= Absorption (chemistry) =

Chemical process

Laboratory absorber. 1a): CO_{2} inlet; 1b): H_{2}O inlet; 2): outlet 3): absorption column; 4): packing.

Absorption is a physical or chemical phenomenon or a process in which atoms, molecules or ions enter the liquid or solid bulk phase of a material. This is a different process from adsorption, since molecules undergoing absorption are taken up by the volume, not by the surface (as in the case for adsorption).

A more common definition is that "Absorption is a chemical or physical phenomenon in which the molecules, atoms and ions of the substance getting absorbed enter into the bulk phase (gas, liquid or solid) of the material in which it is taken up."

A more general term is sorption, which covers absorption, adsorption, and ion exchange. Absorption is a condition in which something takes in another substance.

In many processes important in technology, chemical absorption is used in place of the physical process, e.g., absorption of carbon dioxide by sodium hydroxide – such acid-base processes do not follow the Nernst partition law (see: solubility).

For some examples of this effect, see liquid-liquid extraction. It is possible to extract a solute from one liquid phase to another without a chemical reaction. Examples of such solutes are noble gases and osmium tetroxide.

The process of absorption means that a substance captures and transforms energy. The absorbent distributes the material it captures throughout whole and adsorbent only distributes it through the surface.

The process of gas or liquid which penetrate into the body of adsorbent is commonly known as absorption.

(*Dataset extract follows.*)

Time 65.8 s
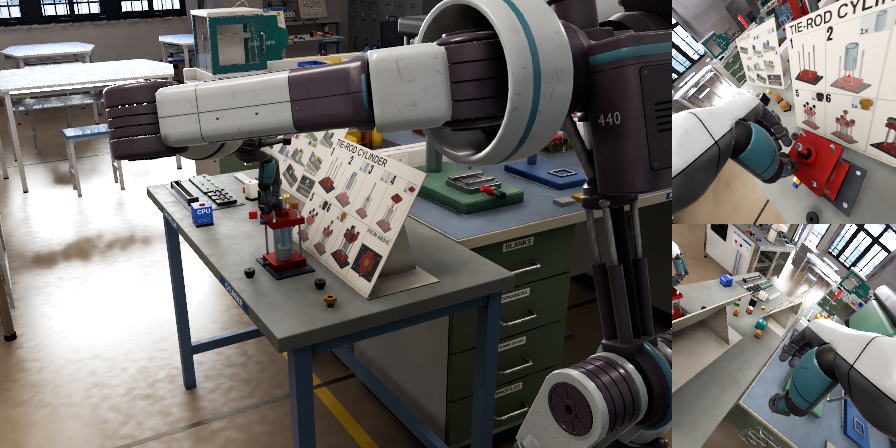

absorption: 1) The process of one material (absorbate) being retained by another (absorbent); this may be the physical solution of a gas, liquid, or solid in a liquid, attachment of molecules of a gas, vapour, liquid, or dissolved substance to a solid surface by physical forces, etc. In spectrophotometry, absorption of light at characteristic wavelengths or bands of wavelengths is used to identify the chemical nature of molecules, atoms or ions and to measure the concentrations of these species.
2) A phenomenon in which radiation transfers to matter which it traverses some of or all its energy.

==Equation==
If absorption is a physical process not accompanied by any other physical or chemical process, it usually follows the Nernst distribution law:
"the ratio of concentrations of some solute species in two bulk phases when it is equilibrium and in contact is constant for a given solute and bulk phases":
 $\frac{[x]_{1}}{[x]_{2}} = \text{constant} = K_{N(x,12)}$

The value of constant K_{N} depends on temperature and is called partition coefficient. This equation is valid if concentrations are not too large and if the species "x" does not change its form in any of the two phases "1" or "2". If such molecule undergoes association or dissociation then this equation still describes the equilibrium between "x" in both phases, but only for the same form – concentrations of all remaining forms must be calculated by taking into account all the other equilibria.

In the case of gas absorption, one may calculate its concentration by using, e.g., the Ideal gas law, c = p/RT. In alternative fashion, one may use partial pressures instead of concentrations.

==Types of absorption==
Absorption is a process that may be chemical (reactive) or physical (non-reactive).

=== Chemical absorption ===
Chemical absorption or reactive absorption is a chemical reaction between the absorbed and the absorbing substances. Sometimes it combines with physical absorption. This type of absorption depends upon the stoichiometry of the reaction and the concentration of its reactants. They may be carried out in different units, with a wide spectrum of phase flow types and interactions. In most cases, RA is carried out in plate or packed columns.

=== Physical absorption ===

==== Water in a solid ====
Hydrophilic solids, which include many solids of biological origin, can readily absorb water. Polar interactions between water and the molecules of the solid favor partition of the water into the solid, which can allow significant absorption of water vapor even in relatively low humidity.

===== Moisture regain =====
A fiber (or other hydrophilic material) that has been exposed to the atmosphere will usually contain some water even if it feels dry. The water can be driven off by heating in an oven, leading to a measurable decrease in weight, which will gradually be regained if the fiber is returned to a 'normal' atmosphere. This effect is crucial in the textile industry – where the proportion of a material's weight made up by water is called the moisture regain.